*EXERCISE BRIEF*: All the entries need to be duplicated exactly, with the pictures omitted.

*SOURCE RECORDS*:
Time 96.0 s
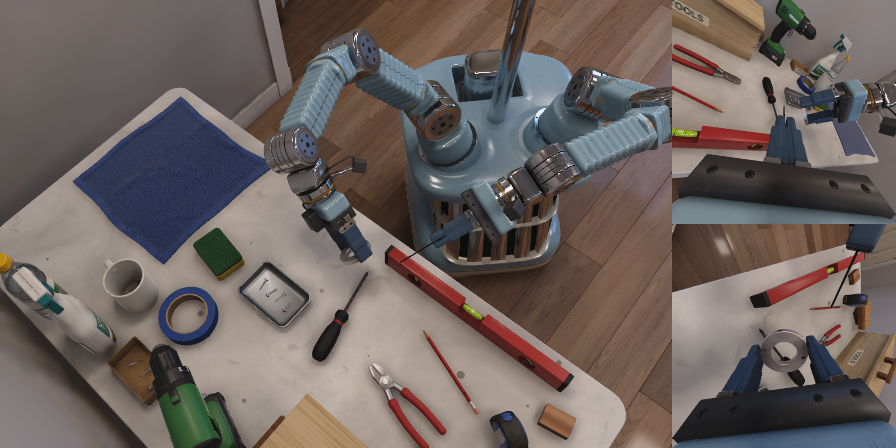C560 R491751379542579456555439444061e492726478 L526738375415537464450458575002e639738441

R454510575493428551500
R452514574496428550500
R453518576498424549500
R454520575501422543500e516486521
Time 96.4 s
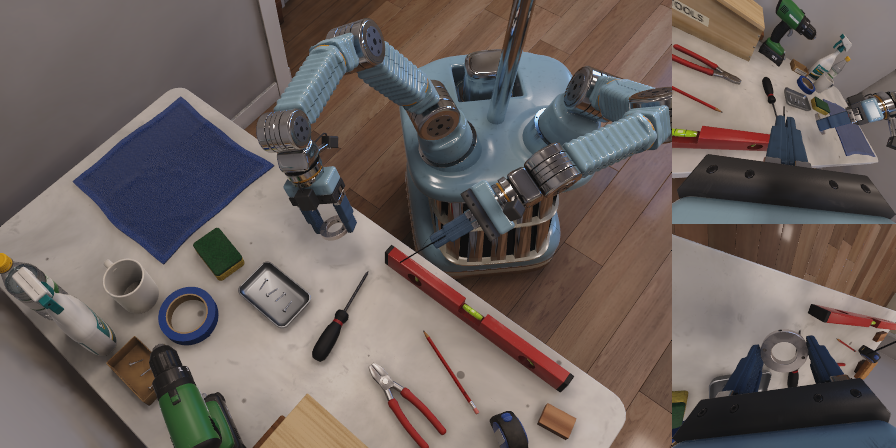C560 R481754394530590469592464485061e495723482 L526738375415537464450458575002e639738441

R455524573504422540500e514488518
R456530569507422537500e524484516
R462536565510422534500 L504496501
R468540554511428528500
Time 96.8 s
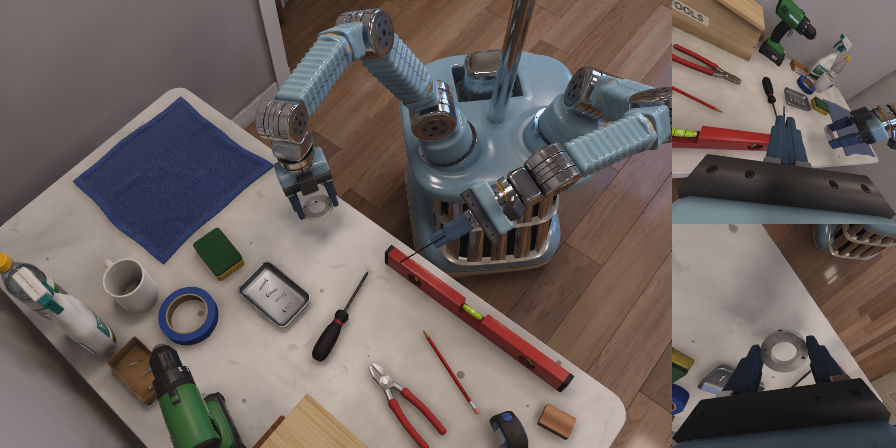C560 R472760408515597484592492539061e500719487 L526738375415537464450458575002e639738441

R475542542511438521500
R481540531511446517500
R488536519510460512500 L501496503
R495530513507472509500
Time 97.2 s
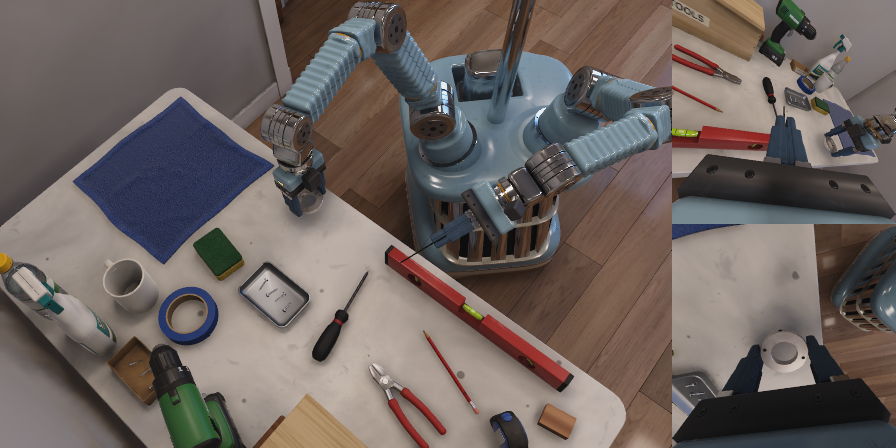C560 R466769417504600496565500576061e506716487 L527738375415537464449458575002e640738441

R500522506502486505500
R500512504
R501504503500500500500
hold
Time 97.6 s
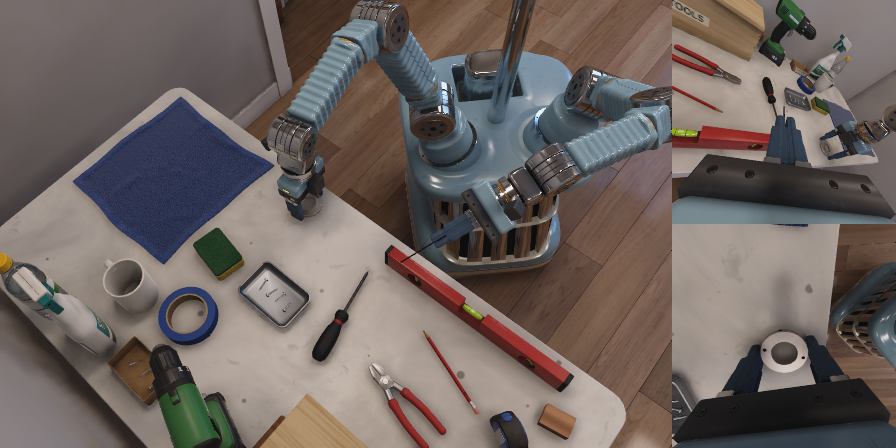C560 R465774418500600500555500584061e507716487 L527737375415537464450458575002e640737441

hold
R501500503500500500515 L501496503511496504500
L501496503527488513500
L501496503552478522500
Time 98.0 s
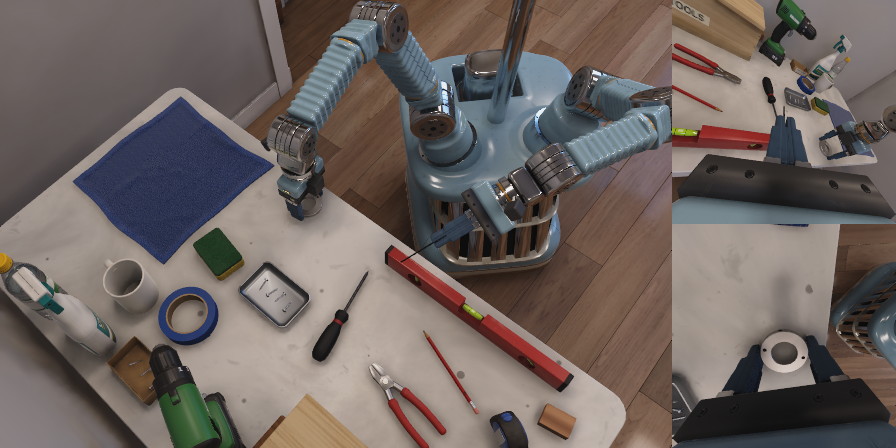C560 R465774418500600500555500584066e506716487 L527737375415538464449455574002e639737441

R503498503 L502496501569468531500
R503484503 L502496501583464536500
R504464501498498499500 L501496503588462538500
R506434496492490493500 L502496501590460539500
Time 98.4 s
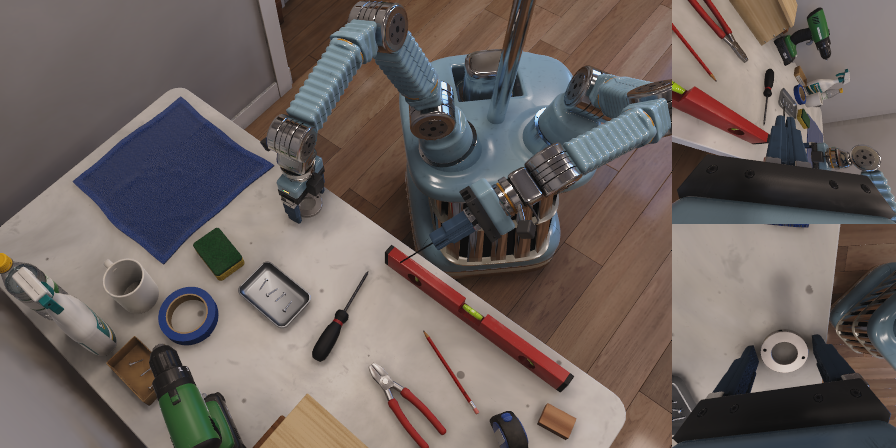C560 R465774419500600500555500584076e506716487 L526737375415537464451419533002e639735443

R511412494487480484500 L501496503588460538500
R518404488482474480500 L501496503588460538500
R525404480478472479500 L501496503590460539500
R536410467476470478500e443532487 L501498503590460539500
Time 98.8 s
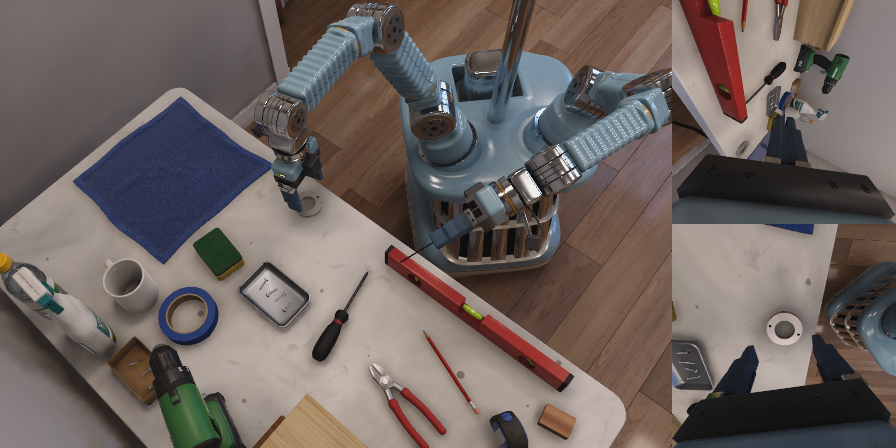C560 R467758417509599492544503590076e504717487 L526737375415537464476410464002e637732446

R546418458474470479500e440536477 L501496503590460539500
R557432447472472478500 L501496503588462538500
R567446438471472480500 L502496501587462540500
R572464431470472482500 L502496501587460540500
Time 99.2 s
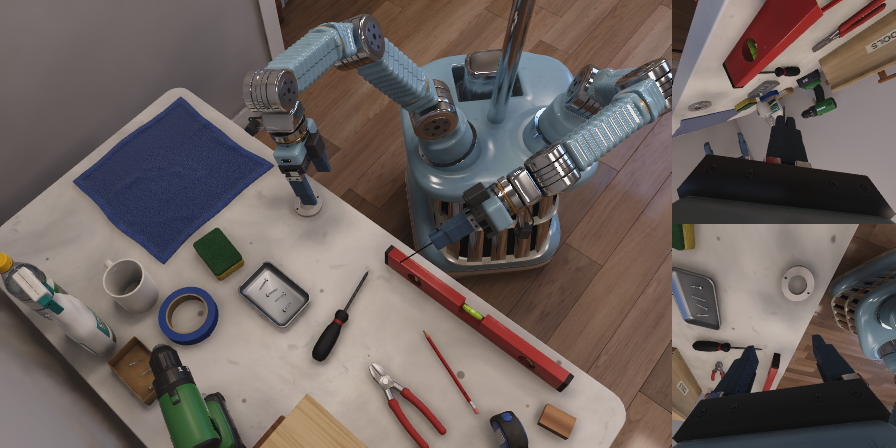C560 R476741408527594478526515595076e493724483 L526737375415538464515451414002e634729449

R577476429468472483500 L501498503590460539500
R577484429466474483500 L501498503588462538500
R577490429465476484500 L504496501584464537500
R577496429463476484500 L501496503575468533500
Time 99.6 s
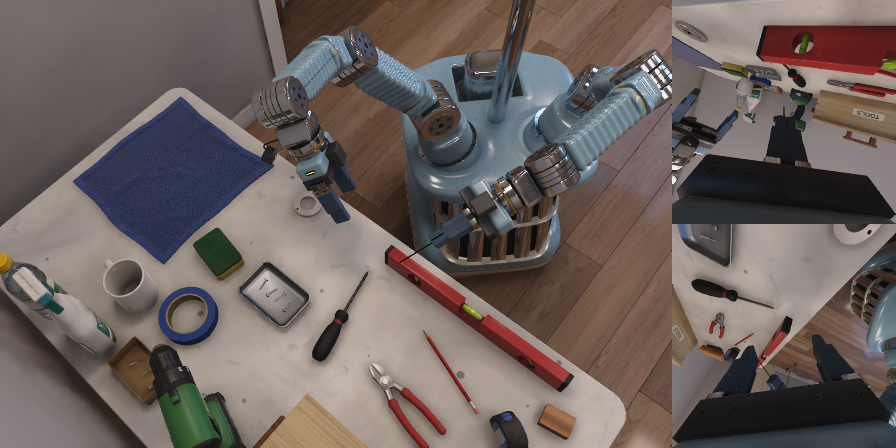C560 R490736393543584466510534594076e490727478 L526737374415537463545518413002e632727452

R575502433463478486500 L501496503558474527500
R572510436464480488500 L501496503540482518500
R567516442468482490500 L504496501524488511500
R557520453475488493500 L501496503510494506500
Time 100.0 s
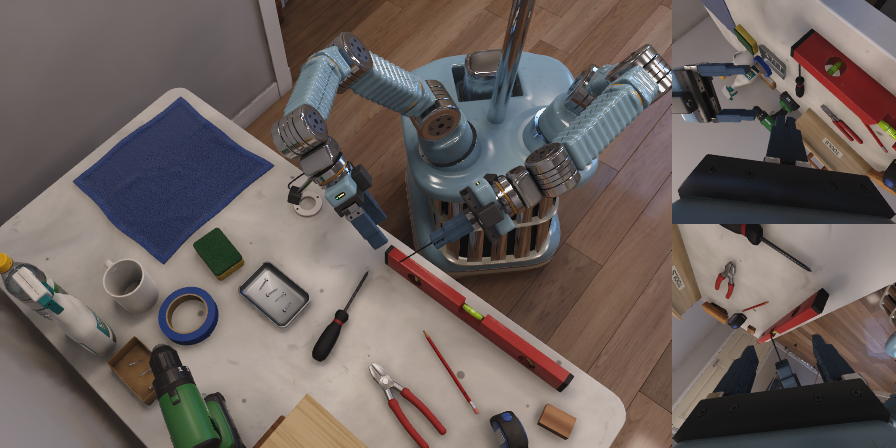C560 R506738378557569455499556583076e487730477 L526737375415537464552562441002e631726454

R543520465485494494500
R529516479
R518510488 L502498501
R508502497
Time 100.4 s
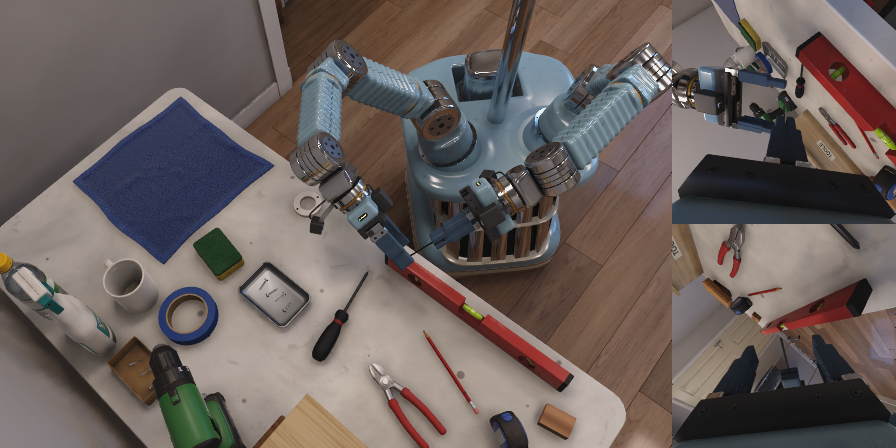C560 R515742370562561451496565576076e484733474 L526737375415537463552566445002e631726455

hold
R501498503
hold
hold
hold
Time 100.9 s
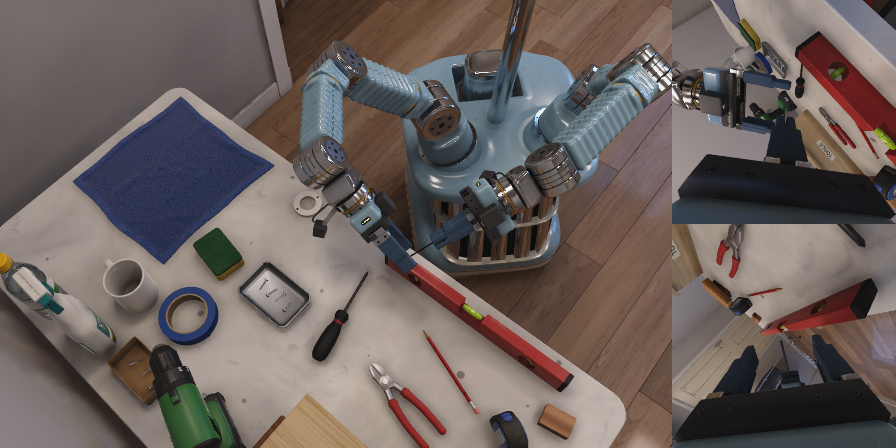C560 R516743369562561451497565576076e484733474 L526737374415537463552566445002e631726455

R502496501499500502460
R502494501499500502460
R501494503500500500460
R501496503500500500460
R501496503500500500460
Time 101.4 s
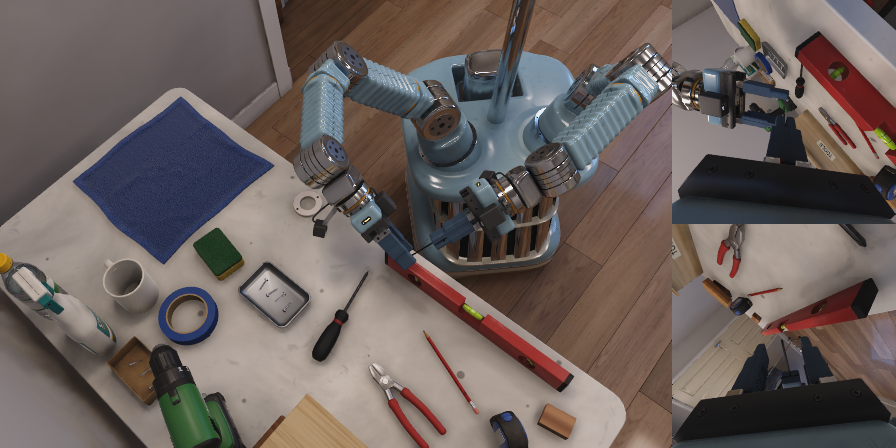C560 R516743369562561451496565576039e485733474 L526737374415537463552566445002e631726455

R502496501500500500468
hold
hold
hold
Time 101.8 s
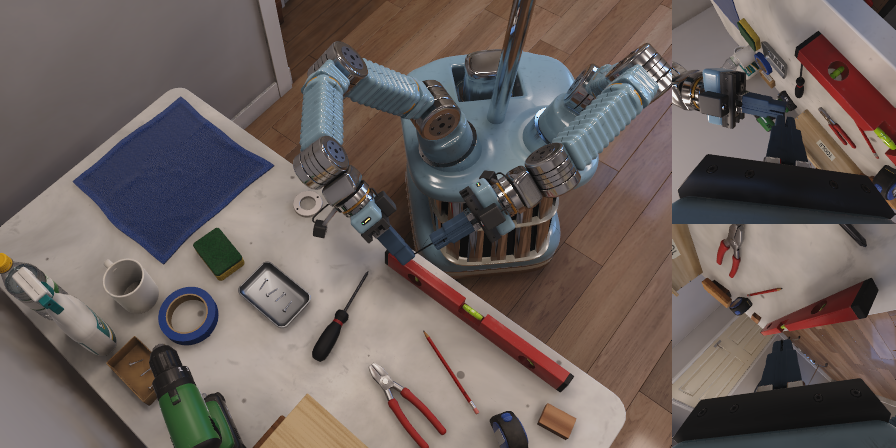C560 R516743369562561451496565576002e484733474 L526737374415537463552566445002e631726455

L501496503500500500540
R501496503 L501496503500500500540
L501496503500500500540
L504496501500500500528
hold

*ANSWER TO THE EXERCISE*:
Time 96.0 s
C560 R491751379542579456555439444061e492726478 L526738375415537464450458575002e639738441

R454510575493428551500
R452514574496428550500
R453518576498424549500
R454520575501422543500e516486521
Time 96.4 s
C560 R481754394530590469592464485061e495723482 L526738375415537464450458575002e639738441

R455524573504422540500e514488518
R456530569507422537500e524484516
R462536565510422534500 L504496501
R468540554511428528500
Time 96.8 s
C560 R472760408515597484592492539061e500719487 L526738375415537464450458575002e639738441

R475542542511438521500
R481540531511446517500
R488536519510460512500 L501496503
R495530513507472509500
Time 97.2 s
C560 R466769417504600496565500576061e506716487 L527738375415537464449458575002e640738441

R500522506502486505500
R500512504
R501504503500500500500
hold
Time 97.6 s
C560 R465774418500600500555500584061e507716487 L527737375415537464450458575002e640737441

hold
R501500503500500500515 L501496503511496504500
L501496503527488513500
L501496503552478522500
Time 98.0 s
C560 R465774418500600500555500584066e506716487 L527737375415538464449455574002e639737441

R503498503 L502496501569468531500
R503484503 L502496501583464536500
R504464501498498499500 L501496503588462538500
R506434496492490493500 L502496501590460539500
Time 98.4 s
C560 R465774419500600500555500584076e506716487 L526737375415537464451419533002e639735443

R511412494487480484500 L501496503588460538500
R518404488482474480500 L501496503588460538500
R525404480478472479500 L501496503590460539500
R536410467476470478500e443532487 L501498503590460539500
Time 98.8 s
C560 R467758417509599492544503590076e504717487 L526737375415537464476410464002e637732446

R546418458474470479500e440536477 L501496503590460539500
R557432447472472478500 L501496503588462538500
R567446438471472480500 L502496501587462540500
R572464431470472482500 L502496501587460540500
Time 99.2 s
C560 R476741408527594478526515595076e493724483 L526737375415538464515451414002e634729449

R577476429468472483500 L501498503590460539500
R577484429466474483500 L501498503588462538500
R577490429465476484500 L504496501584464537500
R577496429463476484500 L501496503575468533500
Time 99.6 s
C560 R490736393543584466510534594076e490727478 L526737374415537463545518413002e632727452

R575502433463478486500 L501496503558474527500
R572510436464480488500 L501496503540482518500
R567516442468482490500 L504496501524488511500
R557520453475488493500 L501496503510494506500
Time 100.0 s
C560 R506738378557569455499556583076e487730477 L526737375415537464552562441002e631726454

R543520465485494494500
R529516479
R518510488 L502498501
R508502497
Time 100.4 s
C560 R515742370562561451496565576076e484733474 L526737375415537463552566445002e631726455

hold
R501498503
hold
hold
hold
Time 100.9 s
C560 R516743369562561451497565576076e484733474 L526737374415537463552566445002e631726455

R502496501499500502460
R502494501499500502460
R501494503500500500460
R501496503500500500460
R501496503500500500460
Time 101.4 s
C560 R516743369562561451496565576039e485733474 L526737374415537463552566445002e631726455

R502496501500500500468
hold
hold
hold
Time 101.8 s
C560 R516743369562561451496565576002e484733474 L526737374415537463552566445002e631726455

L501496503500500500540
R501496503 L501496503500500500540
L501496503500500500540
L504496501500500500528
hold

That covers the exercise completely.